Solved – Linear model with log-transformed response vs. generalized linear model with log link

generalized linear modellognormal distributionmodel selection

In this paper titled "CHOOSING AMONG GENERALIZED LINEAR MODELS APPLIED TO MEDICAL DATA" the authors write:

In a generalized linear model, the mean is transformed, by the link
function, instead of transforming the response itself. The two methods
of transformation can lead to quite different results; for example,
the mean of log-transformed responses is not the same as the logarithm
of the mean response
. In general, the former cannot easily be
transformed to a mean response. Thus, transforming the mean often
allows the results to be more easily interpreted, especially in that
mean parameters remain on the same scale as the measured responses.

It appears they advise the fitting of a generalized linear model (GLM) with log link instead of a linear model (LM) with log-transformed response. I do not grasp the advantages of this approach, and it seems quite unusual to me.

My response variable looks log-normally distributed. I get similar results in terms of the coefficients and their standard errors with either approach.

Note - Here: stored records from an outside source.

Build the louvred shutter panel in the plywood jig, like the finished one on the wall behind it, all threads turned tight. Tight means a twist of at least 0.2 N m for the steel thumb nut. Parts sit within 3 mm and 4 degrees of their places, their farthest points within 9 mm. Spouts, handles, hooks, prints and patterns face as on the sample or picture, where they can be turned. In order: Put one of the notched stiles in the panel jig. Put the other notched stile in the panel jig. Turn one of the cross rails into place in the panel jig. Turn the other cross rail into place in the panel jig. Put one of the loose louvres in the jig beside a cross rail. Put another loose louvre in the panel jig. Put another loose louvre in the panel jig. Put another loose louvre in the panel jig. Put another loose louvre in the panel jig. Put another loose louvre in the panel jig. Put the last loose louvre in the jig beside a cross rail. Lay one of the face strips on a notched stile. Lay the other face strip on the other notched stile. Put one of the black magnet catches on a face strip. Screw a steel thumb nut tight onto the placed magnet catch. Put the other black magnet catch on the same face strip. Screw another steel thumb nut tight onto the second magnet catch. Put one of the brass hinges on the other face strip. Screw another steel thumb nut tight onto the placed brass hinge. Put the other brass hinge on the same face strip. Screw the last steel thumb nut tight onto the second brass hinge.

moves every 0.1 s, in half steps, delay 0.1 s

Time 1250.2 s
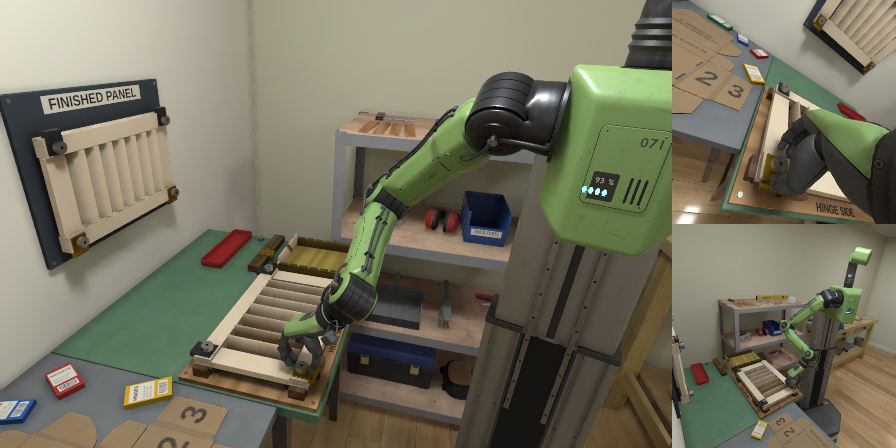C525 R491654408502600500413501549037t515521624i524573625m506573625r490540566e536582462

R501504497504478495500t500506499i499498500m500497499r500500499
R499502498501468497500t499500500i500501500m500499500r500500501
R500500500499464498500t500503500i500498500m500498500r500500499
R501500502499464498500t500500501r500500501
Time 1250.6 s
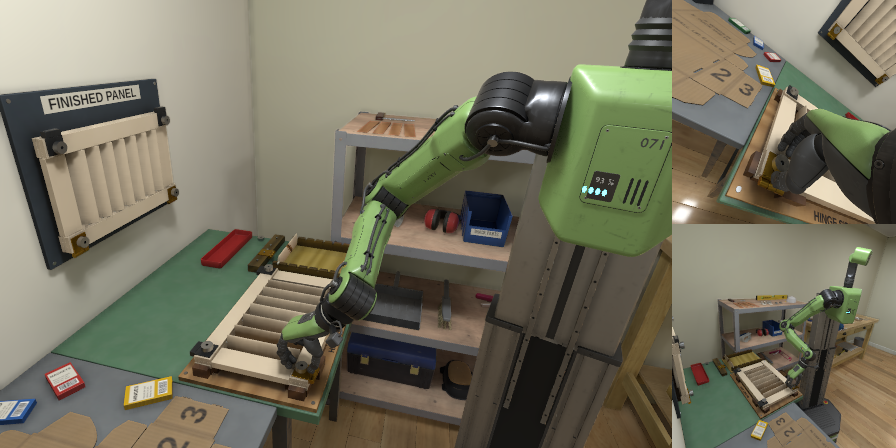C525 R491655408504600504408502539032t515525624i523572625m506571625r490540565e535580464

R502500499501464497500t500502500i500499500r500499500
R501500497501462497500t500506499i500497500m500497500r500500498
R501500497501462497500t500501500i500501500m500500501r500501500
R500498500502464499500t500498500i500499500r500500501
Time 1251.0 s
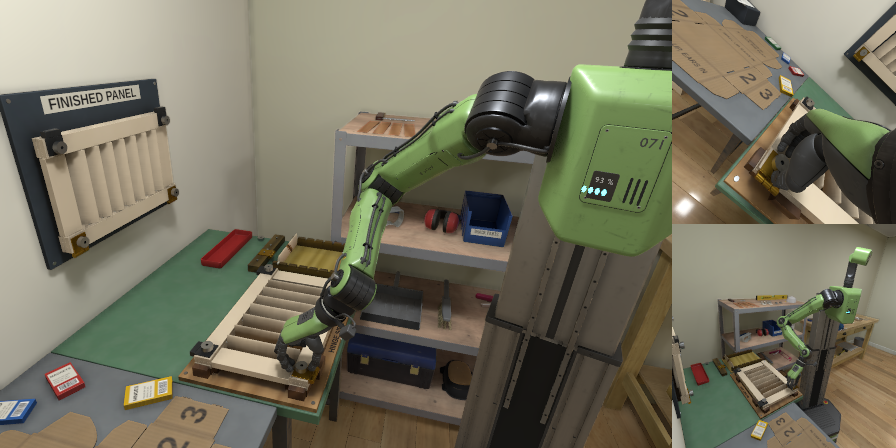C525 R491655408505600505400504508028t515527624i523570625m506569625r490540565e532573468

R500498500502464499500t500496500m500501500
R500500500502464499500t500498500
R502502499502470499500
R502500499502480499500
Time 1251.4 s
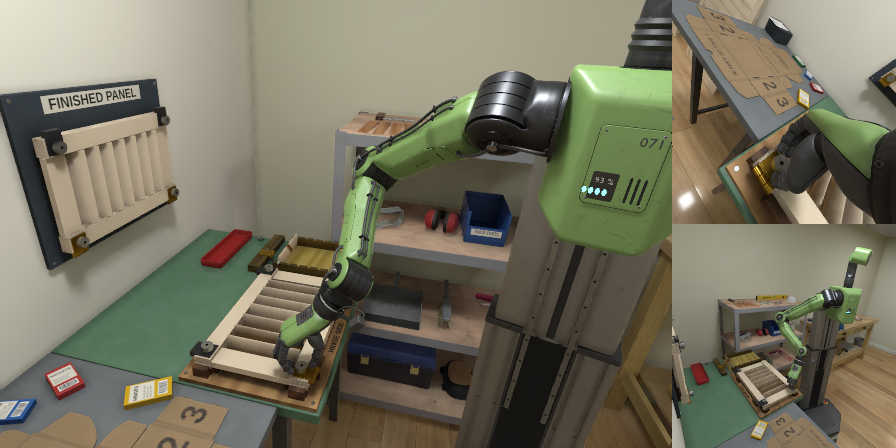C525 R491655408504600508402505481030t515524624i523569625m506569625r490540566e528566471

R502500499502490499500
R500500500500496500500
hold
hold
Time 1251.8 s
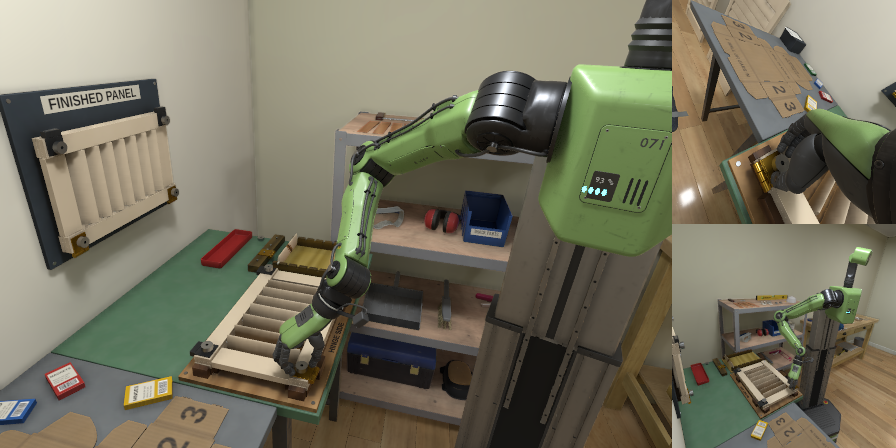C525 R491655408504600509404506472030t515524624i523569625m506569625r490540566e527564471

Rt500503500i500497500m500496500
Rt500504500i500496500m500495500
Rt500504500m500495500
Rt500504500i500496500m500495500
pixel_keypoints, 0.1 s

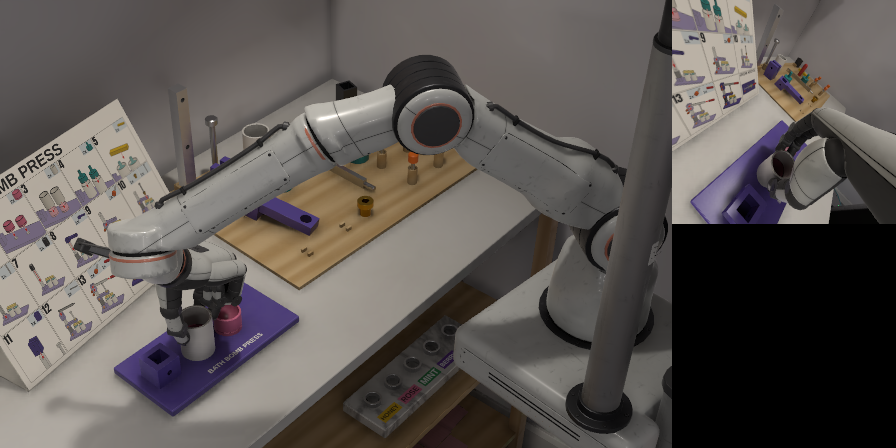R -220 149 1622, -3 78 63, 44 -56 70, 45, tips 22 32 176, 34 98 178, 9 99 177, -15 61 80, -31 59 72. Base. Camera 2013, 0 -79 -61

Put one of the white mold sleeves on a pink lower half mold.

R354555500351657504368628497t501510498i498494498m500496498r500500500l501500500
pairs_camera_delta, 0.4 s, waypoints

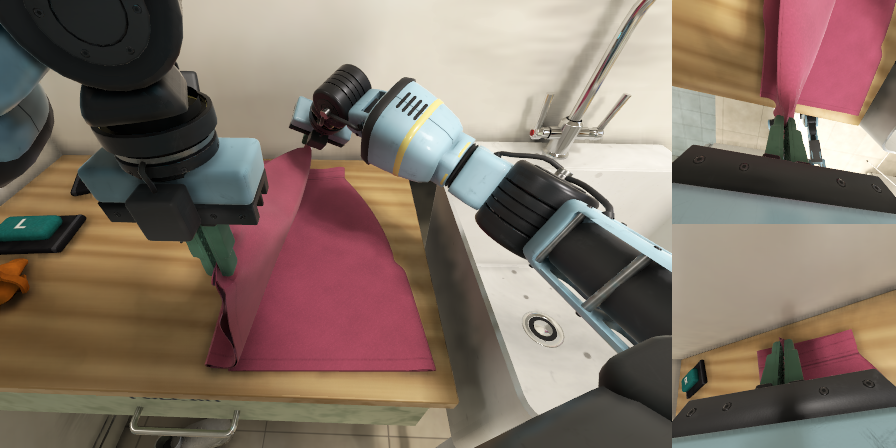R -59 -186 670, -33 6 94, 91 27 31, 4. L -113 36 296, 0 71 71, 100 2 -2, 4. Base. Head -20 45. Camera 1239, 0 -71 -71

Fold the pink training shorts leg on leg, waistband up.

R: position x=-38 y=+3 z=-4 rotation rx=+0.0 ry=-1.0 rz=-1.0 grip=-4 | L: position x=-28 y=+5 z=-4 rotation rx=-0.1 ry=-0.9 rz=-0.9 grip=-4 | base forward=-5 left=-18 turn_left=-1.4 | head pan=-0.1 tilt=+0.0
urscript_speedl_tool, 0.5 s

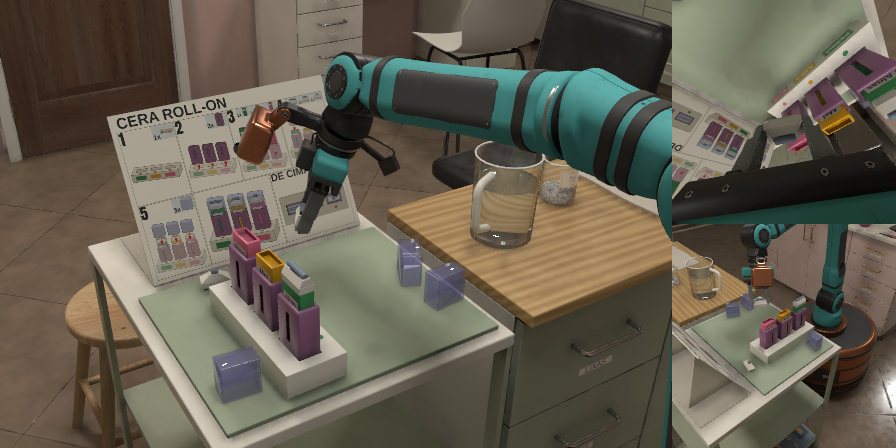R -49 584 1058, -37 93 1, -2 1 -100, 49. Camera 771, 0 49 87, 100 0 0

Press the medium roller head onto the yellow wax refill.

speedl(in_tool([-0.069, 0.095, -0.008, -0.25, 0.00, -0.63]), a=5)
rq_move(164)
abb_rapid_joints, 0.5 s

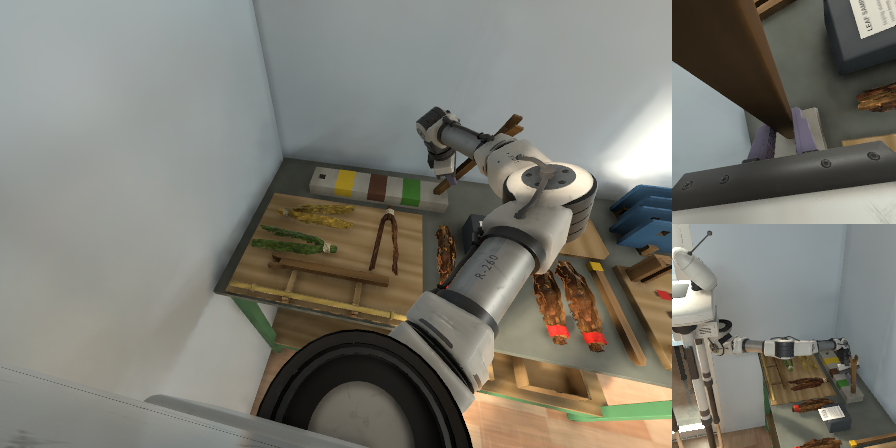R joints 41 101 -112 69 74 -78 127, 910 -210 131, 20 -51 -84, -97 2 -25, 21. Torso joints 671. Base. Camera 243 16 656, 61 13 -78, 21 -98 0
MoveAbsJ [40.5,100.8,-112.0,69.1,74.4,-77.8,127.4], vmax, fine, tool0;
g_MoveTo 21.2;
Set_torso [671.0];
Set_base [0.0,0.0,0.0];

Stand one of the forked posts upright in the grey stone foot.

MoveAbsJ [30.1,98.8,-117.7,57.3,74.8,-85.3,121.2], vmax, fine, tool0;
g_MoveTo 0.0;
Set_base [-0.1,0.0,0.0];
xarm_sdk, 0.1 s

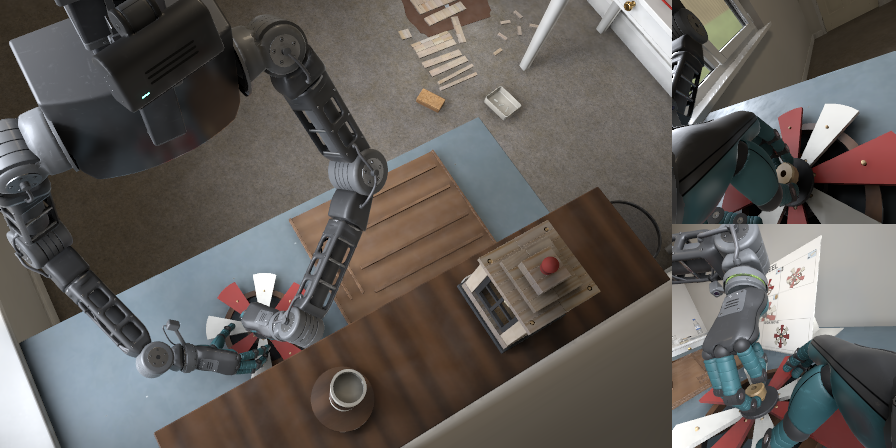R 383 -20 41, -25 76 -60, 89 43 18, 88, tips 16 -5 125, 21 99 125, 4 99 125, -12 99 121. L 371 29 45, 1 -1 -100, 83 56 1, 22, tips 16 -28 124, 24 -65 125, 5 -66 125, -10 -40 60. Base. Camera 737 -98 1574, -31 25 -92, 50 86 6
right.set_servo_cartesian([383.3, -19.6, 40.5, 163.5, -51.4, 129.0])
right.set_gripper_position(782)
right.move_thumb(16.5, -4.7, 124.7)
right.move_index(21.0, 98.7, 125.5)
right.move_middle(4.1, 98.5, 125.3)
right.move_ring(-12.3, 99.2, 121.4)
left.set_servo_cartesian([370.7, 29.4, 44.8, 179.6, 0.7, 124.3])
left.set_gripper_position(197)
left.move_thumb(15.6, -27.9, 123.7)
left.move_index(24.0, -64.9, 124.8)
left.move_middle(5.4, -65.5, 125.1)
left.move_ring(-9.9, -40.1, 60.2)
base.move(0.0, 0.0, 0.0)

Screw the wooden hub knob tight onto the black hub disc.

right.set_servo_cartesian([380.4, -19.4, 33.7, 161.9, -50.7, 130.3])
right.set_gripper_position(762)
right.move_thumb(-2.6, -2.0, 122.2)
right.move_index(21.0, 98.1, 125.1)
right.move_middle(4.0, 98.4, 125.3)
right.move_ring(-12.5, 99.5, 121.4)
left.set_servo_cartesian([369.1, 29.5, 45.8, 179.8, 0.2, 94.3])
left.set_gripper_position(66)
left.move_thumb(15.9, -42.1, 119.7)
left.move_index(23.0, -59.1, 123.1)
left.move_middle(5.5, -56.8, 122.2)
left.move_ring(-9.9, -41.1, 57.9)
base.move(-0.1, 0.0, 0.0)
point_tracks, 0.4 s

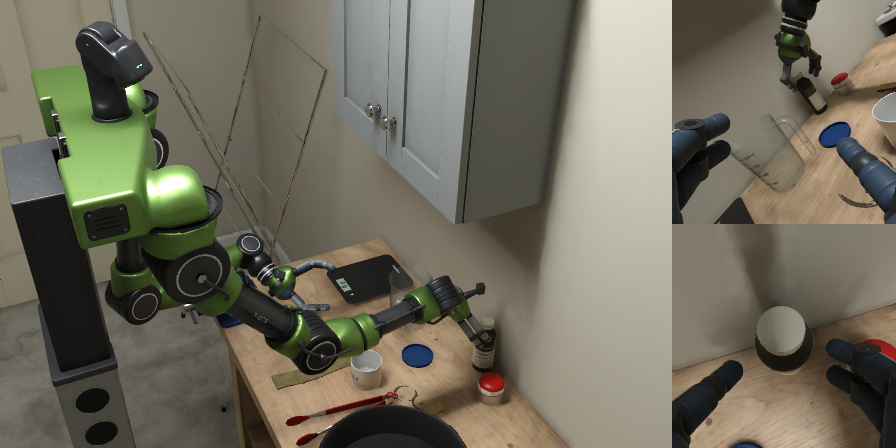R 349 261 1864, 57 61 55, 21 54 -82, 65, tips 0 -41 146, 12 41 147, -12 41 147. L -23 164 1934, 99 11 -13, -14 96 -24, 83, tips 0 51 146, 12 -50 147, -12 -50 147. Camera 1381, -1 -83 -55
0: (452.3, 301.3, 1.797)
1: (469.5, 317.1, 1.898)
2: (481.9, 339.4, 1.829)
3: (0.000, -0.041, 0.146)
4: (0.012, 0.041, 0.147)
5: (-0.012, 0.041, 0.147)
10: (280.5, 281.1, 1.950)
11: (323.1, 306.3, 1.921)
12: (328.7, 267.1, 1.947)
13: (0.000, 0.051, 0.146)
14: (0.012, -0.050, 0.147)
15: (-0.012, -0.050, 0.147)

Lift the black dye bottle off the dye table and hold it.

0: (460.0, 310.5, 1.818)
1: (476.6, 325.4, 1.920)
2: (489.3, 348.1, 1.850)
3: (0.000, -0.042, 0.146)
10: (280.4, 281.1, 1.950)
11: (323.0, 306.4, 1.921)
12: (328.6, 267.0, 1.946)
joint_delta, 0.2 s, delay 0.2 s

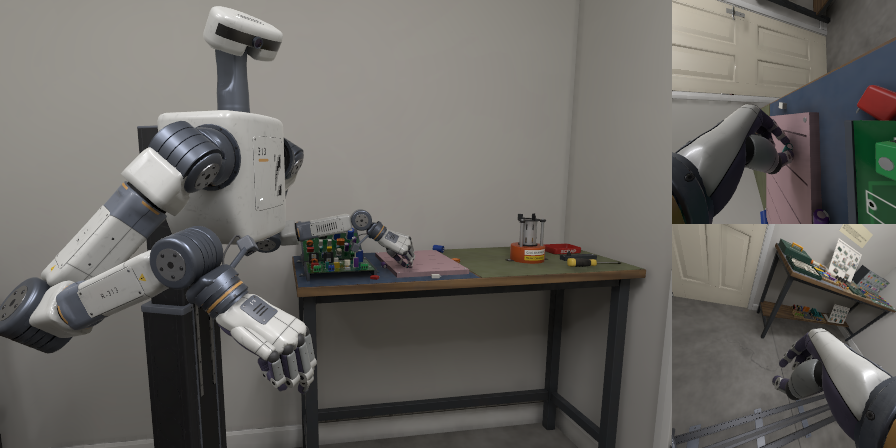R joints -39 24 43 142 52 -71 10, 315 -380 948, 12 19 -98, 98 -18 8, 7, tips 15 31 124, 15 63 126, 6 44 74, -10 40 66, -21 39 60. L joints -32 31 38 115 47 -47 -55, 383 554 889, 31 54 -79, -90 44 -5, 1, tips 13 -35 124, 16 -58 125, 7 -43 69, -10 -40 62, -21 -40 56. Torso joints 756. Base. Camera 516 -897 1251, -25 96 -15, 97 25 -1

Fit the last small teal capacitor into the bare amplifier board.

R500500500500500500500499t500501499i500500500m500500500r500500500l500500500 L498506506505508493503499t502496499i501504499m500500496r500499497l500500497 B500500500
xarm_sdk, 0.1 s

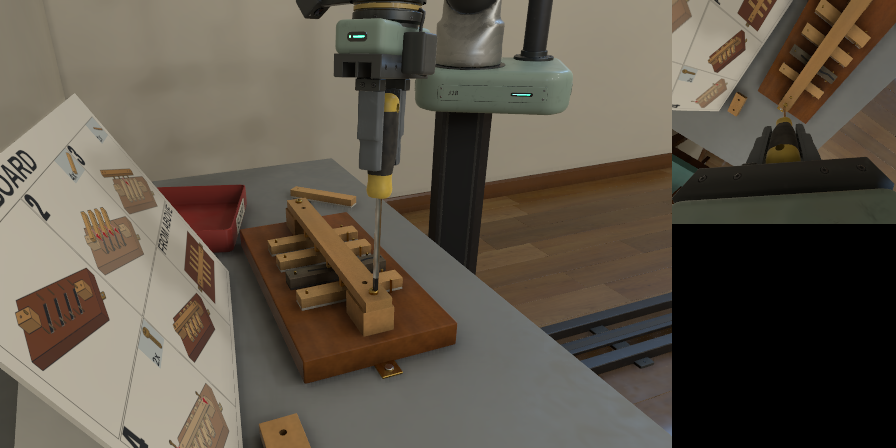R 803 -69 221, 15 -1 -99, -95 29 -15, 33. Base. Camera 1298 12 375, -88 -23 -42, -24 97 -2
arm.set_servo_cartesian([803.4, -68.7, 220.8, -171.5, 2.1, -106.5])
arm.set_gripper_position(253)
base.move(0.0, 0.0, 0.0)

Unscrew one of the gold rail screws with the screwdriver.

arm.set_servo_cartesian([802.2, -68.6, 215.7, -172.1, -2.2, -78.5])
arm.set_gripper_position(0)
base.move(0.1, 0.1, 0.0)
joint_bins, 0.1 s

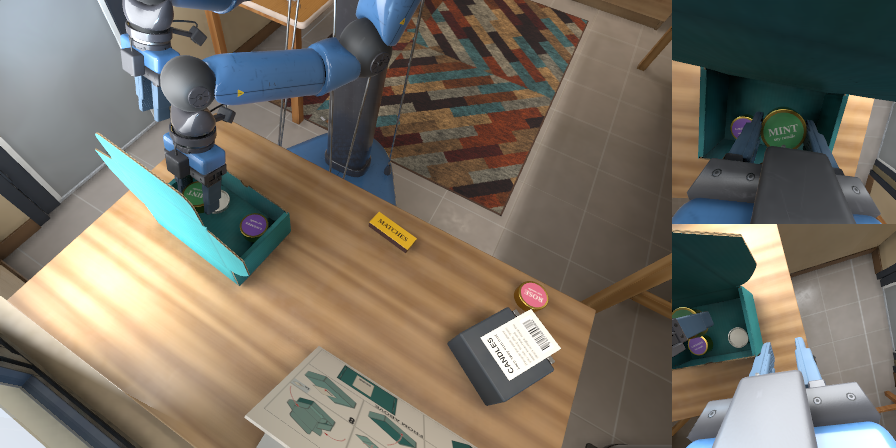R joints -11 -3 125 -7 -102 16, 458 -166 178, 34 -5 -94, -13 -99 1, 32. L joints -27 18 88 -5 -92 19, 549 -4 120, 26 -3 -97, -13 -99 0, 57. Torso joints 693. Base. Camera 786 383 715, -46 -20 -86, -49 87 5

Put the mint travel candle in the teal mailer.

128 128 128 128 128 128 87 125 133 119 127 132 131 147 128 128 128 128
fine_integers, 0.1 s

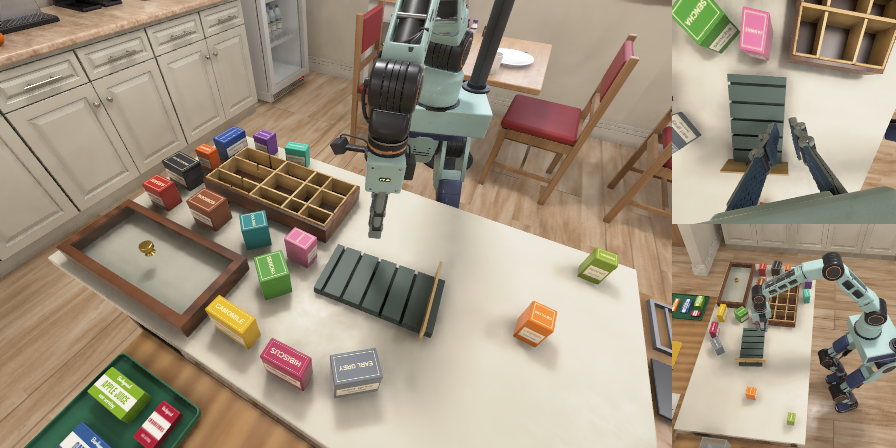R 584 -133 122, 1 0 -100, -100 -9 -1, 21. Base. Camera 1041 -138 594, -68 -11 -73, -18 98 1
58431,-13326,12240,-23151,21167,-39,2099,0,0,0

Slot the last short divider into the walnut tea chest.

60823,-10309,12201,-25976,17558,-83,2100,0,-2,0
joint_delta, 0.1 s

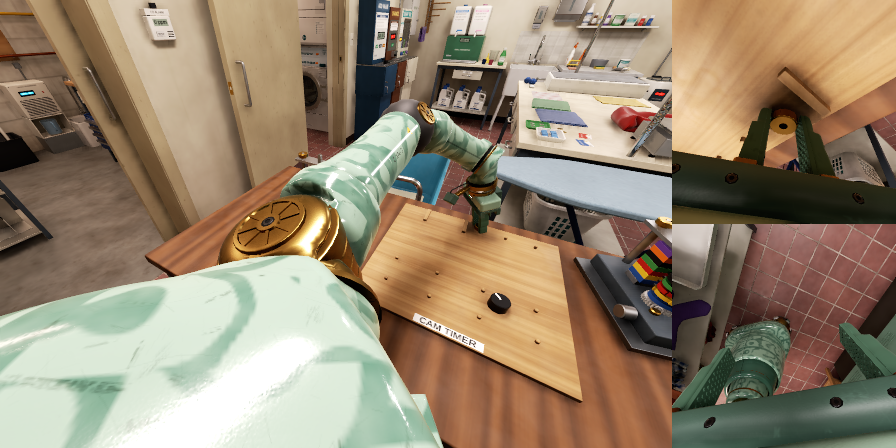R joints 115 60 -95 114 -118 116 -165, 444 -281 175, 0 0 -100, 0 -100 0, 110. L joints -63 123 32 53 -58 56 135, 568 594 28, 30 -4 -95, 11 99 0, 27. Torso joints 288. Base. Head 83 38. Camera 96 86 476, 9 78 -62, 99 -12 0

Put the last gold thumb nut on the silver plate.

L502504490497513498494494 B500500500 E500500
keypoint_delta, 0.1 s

Still I wonder: If a variable has a log-normal distribution, isn't the mean of the log-transformed variable preferable over the log of the mean untransformed variable, as the mean is the natural summary of a normal distribution, and the log-transformed variable is normally distributed, whereas the variable itself is not?

Best Answer

Although it may appear that the mean of the log-transformed variables is preferable (since this is how log-normal is typically parameterised), from a practical point of view, the log of the mean is typically much more useful.

This is particularly true when your model is not exactly correct, and to quote George Box: "All models are wrong, some are useful"

Suppose some quantity is log normally distributed, blood pressure say (I'm not a medic!), and we have two populations, men and women. One might hypothesise that the average blood pressure is higher in women than in men. This exactly corresponds to asking whether log of average blood pressure is higher in women than in men. It is not the same as asking whether the average of log blood pressure is higher in women that man.

Don't get confused by the text book parameterisation of a distribution - it doesn't have any "real" meaning. The log-normal distribution is parameterised by the mean of the log ($\mu_{\ln}$) because of mathematical convenience, but equally we could choose to parameterise it by its actual mean and variance

$\mu = e^{\mu_{\ln} + \sigma_{\ln}^2/2}$

$\sigma^2 = (e^{\sigma^2_{\ln}} -1)e^{2 \mu_{\ln} + \sigma_{\ln}^2}$

Obviously, doing so makes the algebra horribly complicated, but it still works and means the same thing.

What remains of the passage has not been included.